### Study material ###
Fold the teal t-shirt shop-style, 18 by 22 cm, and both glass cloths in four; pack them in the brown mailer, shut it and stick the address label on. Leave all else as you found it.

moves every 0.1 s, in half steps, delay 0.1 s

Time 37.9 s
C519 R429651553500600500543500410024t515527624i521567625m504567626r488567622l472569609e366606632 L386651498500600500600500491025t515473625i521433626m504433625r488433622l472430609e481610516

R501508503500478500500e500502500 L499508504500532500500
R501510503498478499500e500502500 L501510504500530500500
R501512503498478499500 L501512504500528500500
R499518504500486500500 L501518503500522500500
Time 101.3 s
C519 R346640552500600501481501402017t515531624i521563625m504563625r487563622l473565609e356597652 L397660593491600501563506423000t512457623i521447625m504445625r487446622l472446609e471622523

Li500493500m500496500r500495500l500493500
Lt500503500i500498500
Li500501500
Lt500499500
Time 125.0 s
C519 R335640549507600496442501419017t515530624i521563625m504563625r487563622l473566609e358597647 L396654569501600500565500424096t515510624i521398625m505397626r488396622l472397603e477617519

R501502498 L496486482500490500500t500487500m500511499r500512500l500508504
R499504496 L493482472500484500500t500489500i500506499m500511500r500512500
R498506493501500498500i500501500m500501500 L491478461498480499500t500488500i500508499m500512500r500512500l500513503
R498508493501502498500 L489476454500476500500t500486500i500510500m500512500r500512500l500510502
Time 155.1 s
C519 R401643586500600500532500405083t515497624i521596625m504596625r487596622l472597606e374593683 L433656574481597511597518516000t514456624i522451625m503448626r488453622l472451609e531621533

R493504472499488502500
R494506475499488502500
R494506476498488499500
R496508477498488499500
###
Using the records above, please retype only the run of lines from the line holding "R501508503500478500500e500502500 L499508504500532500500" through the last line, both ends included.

R501508503500478500500e500502500 L499508504500532500500
R501510503498478499500e500502500 L501510504500530500500
R501512503498478499500 L501512504500528500500
R499518504500486500500 L501518503500522500500
Time 101.3 s
C519 R346640552500600501481501402017t515531624i521563625m504563625r487563622l473565609e356597652 L397660593491600501563506423000t512457623i521447625m504445625r487446622l472446609e471622523

Li500493500m500496500r500495500l500493500
Lt500503500i500498500
Li500501500
Lt500499500
Time 125.0 s
C519 R335640549507600496442501419017t515530624i521563625m504563625r487563622l473566609e358597647 L396654569501600500565500424096t515510624i521398625m505397626r488396622l472397603e477617519

R501502498 L496486482500490500500t500487500m500511499r500512500l500508504
R499504496 L493482472500484500500t500489500i500506499m500511500r500512500
R498506493501500498500i500501500m500501500 L491478461498480499500t500488500i500508499m500512500r500512500l500513503
R498508493501502498500 L489476454500476500500t500486500i500510500m500512500r500512500l500510502
Time 155.1 s
C519 R401643586500600500532500405083t515497624i521596625m504596625r487596622l472597606e374593683 L433656574481597511597518516000t514456624i522451625m503448626r488453622l472451609e531621533

R493504472499488502500
R494506475499488502500
R494506476498488499500
R496508477498488499500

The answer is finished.